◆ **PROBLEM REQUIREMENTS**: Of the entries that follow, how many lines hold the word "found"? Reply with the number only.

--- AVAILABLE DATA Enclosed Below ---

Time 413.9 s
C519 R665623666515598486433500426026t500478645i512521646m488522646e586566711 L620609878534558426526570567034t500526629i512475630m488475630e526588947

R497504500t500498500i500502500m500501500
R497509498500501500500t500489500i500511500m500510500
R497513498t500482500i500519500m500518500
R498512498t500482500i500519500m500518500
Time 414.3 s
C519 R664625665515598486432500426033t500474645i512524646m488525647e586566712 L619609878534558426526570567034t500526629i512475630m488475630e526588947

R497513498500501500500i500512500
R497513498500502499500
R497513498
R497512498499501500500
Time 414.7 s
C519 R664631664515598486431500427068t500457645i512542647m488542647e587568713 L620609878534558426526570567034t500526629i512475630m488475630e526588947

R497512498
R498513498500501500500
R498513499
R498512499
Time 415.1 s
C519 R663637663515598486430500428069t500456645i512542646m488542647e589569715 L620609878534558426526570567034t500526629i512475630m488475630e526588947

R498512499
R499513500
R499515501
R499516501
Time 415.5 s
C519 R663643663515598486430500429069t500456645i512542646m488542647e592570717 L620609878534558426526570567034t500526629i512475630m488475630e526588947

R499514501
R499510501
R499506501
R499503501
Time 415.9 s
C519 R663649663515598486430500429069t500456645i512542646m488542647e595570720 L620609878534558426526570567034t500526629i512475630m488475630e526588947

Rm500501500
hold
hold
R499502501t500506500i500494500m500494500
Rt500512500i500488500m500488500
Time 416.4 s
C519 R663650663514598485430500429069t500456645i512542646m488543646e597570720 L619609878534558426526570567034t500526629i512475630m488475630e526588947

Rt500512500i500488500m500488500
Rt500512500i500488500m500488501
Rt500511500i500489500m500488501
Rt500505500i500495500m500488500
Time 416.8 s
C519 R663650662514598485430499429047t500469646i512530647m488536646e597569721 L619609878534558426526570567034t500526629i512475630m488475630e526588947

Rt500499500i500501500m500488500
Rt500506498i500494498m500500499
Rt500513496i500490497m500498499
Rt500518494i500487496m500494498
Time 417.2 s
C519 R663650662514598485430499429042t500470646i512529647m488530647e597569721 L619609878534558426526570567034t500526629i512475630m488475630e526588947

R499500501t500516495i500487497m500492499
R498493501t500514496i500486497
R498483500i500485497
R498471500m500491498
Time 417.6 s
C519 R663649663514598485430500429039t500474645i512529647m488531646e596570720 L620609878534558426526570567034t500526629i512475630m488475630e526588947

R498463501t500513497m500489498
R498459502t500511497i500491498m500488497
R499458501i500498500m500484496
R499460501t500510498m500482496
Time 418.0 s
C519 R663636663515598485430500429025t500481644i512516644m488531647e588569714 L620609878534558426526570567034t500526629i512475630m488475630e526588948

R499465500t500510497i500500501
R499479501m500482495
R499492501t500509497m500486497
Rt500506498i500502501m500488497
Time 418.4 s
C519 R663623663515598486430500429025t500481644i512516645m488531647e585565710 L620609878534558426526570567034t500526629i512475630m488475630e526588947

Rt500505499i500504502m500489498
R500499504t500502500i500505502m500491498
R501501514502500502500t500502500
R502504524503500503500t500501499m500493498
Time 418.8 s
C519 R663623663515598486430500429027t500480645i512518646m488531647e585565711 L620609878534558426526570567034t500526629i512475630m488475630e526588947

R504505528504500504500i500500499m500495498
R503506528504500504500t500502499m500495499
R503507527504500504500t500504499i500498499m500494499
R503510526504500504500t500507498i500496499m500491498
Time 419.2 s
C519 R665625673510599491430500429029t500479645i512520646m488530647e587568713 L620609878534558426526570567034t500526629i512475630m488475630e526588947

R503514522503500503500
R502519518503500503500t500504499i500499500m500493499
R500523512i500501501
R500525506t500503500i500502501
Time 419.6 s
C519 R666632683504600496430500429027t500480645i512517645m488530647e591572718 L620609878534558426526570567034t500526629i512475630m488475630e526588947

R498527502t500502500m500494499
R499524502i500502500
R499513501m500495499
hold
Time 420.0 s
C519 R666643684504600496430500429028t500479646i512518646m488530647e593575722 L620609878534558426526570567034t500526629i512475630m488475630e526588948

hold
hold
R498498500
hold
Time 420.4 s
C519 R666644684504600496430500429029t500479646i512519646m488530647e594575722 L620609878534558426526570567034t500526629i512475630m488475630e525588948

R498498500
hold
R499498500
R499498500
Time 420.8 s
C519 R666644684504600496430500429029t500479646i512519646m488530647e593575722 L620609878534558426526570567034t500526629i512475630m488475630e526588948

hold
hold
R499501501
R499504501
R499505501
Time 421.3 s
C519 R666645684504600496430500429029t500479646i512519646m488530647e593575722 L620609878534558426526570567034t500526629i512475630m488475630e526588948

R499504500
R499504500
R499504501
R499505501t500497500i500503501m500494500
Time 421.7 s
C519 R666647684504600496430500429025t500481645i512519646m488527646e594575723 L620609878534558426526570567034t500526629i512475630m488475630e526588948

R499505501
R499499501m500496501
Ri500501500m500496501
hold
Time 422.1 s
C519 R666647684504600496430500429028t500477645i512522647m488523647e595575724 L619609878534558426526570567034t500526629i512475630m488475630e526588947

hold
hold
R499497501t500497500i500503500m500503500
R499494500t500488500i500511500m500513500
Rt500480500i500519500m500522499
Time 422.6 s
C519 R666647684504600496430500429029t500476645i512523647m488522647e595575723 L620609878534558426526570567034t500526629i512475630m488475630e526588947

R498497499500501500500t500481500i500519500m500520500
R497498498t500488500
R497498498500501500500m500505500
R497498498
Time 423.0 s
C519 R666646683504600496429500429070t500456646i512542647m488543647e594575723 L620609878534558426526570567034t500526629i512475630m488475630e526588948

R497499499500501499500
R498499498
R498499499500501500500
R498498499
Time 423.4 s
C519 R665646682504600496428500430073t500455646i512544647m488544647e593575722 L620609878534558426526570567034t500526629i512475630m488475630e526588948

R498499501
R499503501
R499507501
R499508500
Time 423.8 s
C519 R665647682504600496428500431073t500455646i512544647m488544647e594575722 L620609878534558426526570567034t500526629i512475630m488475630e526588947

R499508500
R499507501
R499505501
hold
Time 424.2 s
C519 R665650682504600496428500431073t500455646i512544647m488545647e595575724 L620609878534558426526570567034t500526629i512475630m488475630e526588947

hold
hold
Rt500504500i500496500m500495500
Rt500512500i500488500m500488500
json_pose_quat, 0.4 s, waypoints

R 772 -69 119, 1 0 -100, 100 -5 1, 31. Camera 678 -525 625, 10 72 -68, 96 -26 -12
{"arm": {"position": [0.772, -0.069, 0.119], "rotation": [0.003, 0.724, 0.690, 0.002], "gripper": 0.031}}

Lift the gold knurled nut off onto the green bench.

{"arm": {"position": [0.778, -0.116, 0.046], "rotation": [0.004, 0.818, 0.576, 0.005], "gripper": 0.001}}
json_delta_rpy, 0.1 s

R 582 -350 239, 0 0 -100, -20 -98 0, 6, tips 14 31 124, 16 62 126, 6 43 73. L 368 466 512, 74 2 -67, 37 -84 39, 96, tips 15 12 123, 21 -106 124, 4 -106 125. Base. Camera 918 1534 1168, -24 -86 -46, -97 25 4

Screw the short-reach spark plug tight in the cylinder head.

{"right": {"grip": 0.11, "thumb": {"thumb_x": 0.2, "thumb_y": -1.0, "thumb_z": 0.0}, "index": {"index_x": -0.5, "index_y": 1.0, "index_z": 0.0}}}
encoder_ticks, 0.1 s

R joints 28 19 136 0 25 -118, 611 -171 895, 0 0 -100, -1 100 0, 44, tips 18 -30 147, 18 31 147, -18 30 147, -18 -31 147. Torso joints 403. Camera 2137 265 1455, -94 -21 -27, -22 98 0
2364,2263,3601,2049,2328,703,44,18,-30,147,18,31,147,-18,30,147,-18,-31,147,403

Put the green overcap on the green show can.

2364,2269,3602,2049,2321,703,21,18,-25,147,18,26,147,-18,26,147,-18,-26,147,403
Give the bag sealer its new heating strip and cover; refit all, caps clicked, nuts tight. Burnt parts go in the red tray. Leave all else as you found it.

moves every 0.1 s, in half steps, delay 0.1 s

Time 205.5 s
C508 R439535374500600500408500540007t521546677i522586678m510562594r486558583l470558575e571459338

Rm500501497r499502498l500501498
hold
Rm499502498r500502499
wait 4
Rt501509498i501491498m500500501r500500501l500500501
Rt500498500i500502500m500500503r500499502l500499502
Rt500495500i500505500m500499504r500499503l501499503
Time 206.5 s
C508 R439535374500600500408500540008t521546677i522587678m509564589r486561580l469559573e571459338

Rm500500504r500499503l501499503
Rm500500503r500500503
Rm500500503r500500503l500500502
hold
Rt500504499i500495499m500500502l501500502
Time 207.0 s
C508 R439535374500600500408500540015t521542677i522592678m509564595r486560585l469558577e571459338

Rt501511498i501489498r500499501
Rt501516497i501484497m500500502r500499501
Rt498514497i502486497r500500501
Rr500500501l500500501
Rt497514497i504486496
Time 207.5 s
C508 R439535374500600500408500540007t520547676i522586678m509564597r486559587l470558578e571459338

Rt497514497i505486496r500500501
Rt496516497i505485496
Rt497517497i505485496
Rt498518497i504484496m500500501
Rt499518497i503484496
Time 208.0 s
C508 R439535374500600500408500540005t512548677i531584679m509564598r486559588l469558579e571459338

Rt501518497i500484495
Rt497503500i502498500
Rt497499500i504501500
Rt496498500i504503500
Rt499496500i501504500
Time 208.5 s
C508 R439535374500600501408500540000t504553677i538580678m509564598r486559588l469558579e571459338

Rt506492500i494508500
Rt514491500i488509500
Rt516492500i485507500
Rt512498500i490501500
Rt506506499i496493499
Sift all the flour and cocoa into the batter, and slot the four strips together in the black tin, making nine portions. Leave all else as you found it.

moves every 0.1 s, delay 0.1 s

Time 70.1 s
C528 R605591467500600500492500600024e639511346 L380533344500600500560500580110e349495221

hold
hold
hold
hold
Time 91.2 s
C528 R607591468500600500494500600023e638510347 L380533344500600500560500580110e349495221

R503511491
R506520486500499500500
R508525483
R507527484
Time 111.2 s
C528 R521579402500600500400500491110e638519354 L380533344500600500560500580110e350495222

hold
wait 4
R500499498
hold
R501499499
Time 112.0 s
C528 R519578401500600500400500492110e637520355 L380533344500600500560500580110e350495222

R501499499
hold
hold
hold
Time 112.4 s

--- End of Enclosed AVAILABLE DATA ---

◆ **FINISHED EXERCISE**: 2